Juste en face de Sa Majesté, y a un gros cheik (avec provisions) qui porte la main devant sa bouche, l’air pas content d’être ici. Il arrive à contrôler sa nausée un court instant, mais les tripes, c’est impétueux quand ça s’y met. Et désobéissant, faut voir ! Le gros arbi à barbouze (il a un piège arrondi autour de la galoche) retire précipitamment sa main baguée de cuivre et balance dans l’assiette du Gros le début de son repas, plus la fin du précédent. Béru ne s’offense pas de ces livraisons intempestives.
— Ça n’a pas l’air de carburer, mon gars ? fait-il à son vis-à-vis sans s’émouvoir. Et il se remet à bouffer.
Moi je commence à trouver ma position intenable. D’autant plus que maintenant, la moitié de la tablée dégobille sur l’autre moitié. Sirk Hamar est du voyage. Lui aussi travaille dans le nougat. Les convives pleurent, gémissent et se traînent à quatre pattes vers la coursive. Les derniers mangeurs démangent maintenant. Il ne reste plus que le Gros qui s’empiffre éperdument, ravi de l’aubaine ! Il liquide ses assiettées en deux coups de cuillère et en reprend. Il ne s’aperçoit même pas qu’un délicat passager s’est servi du plat de fricot pour se dégager l’estom’. La vie lui appartient. Le bateau en tout cas. Il est seul maître à bord, le Répugnant. C’est lui qui fait la loi ! Le Neptune de la mer d’Oman et de l’Océan Indien tout entier il est ici, mes amis, ne cherchez plus !
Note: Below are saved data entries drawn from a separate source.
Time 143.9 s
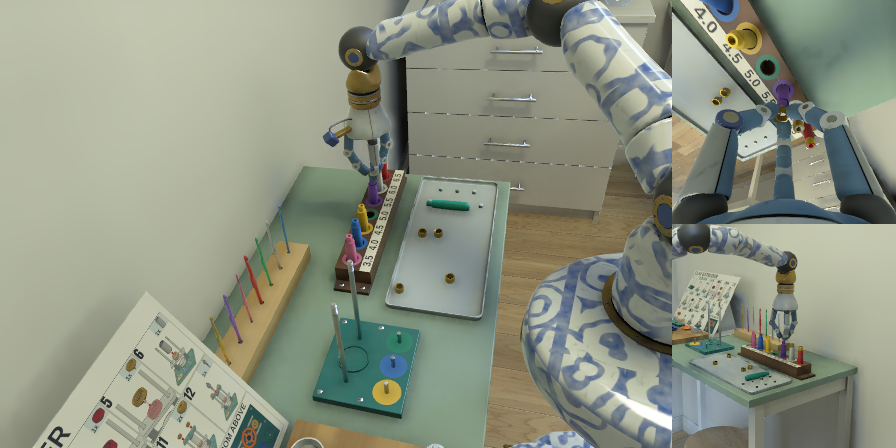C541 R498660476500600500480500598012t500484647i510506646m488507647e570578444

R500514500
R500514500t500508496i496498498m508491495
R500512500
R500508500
— Tu t’en vas ? me dit-il.
— Je préfère, fais-je. Le bout de la nuit, je viens de l’atteindre, Gros. J’ai besoin de revoir le soleil.
Sur le pont, c’est pas racontable non plus. Les passagers sont à plat ventre, à implorer Allah, Mahomet et tout le brain trust céleste entre deux hoquets.
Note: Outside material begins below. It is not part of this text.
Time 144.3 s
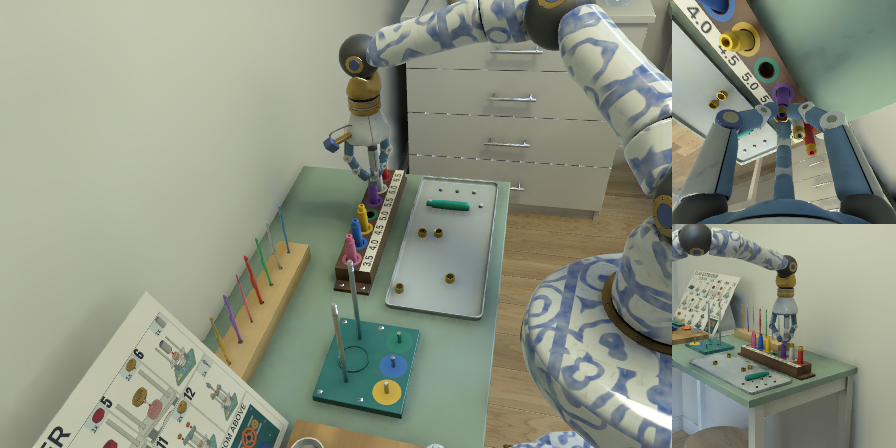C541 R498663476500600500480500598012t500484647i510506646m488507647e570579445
Devant la lourde des cagoinces y a une véritable émeute because Pinaud s’y est barricadé et ne veut pas ouvrir au peuple. Enfermé dans son bastion, il défend la place héroïquement, le vieux débris. Il a lu les ordres du jour de Joffre et il est prêt à se faire tuer plutôt que de reculer. De la graine de héros, je vous dis ! Y a pourtant des vieillards à barbe blanche qui supplient. Des dames aussi, chassées des cabines par l’appel des cabinets. Leurs voiles flottent au vent. Elles ne sont plus masquées jusqu’aux yeux, maintenant, croyez-en votre San-A. bien-aimé. Et leurs grands jalminces ne songent pas à râler pour ce manquement aux usages. Chacun pour soi et Allah pour tous !
On en voit des douzaines agrippés au bastingage ; d’autres se cramponnent à tout ce qui est fixe. Le muezzin, épargné par le mal de mer, continue à jouer de la flûte. Les sons grimaçants de son instrument vont chatouiller les glottes surmenées. Ça en aide certains à puiser au fond d’eux-mêmes des ressources insoupçonnées.
Franchement, les Poulettes, cette traversée, je ne suis pas près de l’oublier.
La nuit calme les flots tourmentés. Les passagers vidés réussissent à trouver le sommeil Dans notre cabine, Pinaud et Béru ronflent à poings fermaga. Pour ma part je n’arrive pas à trouver le sommeil. Je pense à tout ce qui nous attend au Kelsaltan et aussi je surveille gentiment Sirk Hamar.
Il est allongé à l’autre bout de la cabine, c’est-à-dire le plus loin possible de la porte. Jusque-là il n’a rien dit, bien que son médicament ait cessé de lui faire de l’effet.